Com efeito, o que significa “esperar a morte”? Estar mergulhados numa meditação profunda, estruturada, com entrada, desenvolvimento e conclusão? Não, será mais uma lenta cascada de pensamentos sem ordem nem estrutura. Sonhos lânguidos, imagens moles que circulam no que resta de sensações e de cérebro vivo. Espera-se pela hora do almoço anunciada pelo remoinho ruidoso dos carrinhos para o lado do refeitório. Blusas coloridas dançam à volta, uma delas compõe a manta mal posta no colo dum senhor, endireita umas pobres costas meio inclinadas.

Durante a tarde, simpaticamente, são propostas “actividades” ou “animações” que agradam muito a alguns e muito pouco a outros. Porque mesmo aqui há espíritos mais fortes, geralmente os homens, que guardaram a força de desprezar tudo o que está ao seu alcance, homens que, toda a vida, se mostraram esquisitos perante o colectivo sobre o tema do “muito pouco para mim isso”. Envelhecemos tal como fomos. A senhora trémula treme com todos os membros enfraquecidos, a medrosa tem medo até da sua sombra e sobressalta ao mínimo ruído, o amuado melindra-se incessantemente.

Todas estas descrições serão excessivas?
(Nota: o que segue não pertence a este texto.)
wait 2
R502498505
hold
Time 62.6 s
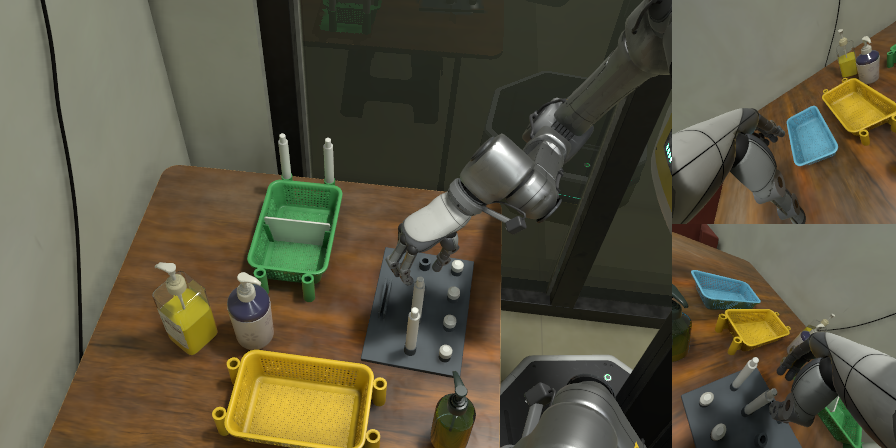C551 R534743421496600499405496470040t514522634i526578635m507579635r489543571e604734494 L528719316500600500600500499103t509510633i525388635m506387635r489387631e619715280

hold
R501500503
Na ótica de muitos, parecerão mesmo desesperantes, caricaturais e demasiado negras. Contudo são imagens que nos vêm espontaneamente ao espírito quando ouvimos, episodicamente, que o debate público versa sobre o tema dos lares de terceira idade insuficientemente dotados em créditos, em lugares, em pessoal, em conforto e em número.

Pode acontecer que algumas recordações de felicidade fugitiva saiam do cérebro quando se pensa num aniversário organizado com os filhos para os 95 anos da tia Maria ou quando a avó perto dos 100 anos que adorava Jesus e o vinho do porto mostrava um pequeno sorriso quando bebia um copinho. Mas estes momentos de alegria cheios de sorrisos e de recordação dos tempos passados seriam de alegria aos olhos dos pensionários eles-mesmos? Ficávamos contentes do efeito aparente das nossas visitas pouco frequentes. Aliviávamos as nossas consciências. Sabíamos que repartiríamos para a “verdadeira vida”, fora, com o ruído dos carros, das motas que atravessam a cidade como foguetões estridentes. À noite, projetávamos os nossos próprios futuros. Como é que serei eu com essa idade? Qual o melhor lugar para se preparar para morrer? Num hotel cheio de sol no Algarve, numa casa na aldeia? No hospital onde nos conduziria talvez a doença que não esperávamos ter? Em casa, claro, sonhávamos com isso: onde a dignidade dos humanos passa por uma autonomia continuada e com referências estáveis. A nação não sabe o que fazer com os seus mais velhinhos, estes além de seniores, aqueles para além da terceira idade, estas pessoas da última idade, impotentes muitas vezes, esgotados e desfeitos quase sempre, perdidos, e que ficam muito caros à comunidade. Os profissionais que os acompanham para as últimas circunstâncias das suas existências são duma entrega sem limites: faríamos nós a metade do que eles (sobretudo elas) fazem por esses campesinos? O seu tratamento é um dos maiores escândalos da nossa República. Antes de nos lamentarmos sobre a nossa sorte de vivos provisórios pensemos nesta parcela de humanidade que amontoamos nestas penúltimas estações antes da auto-estrada da vida eterna e que tenta conjurar o medo ancestral perante a morte e resistir à angústia da nossa finitude.

Na sabedoria da noite, deve haver lugar para a serenidade e o abandono. Temos a vida toda para nos prepararmos. Agradeçamos desde já aos que nos poderão ajudar, perto do fim.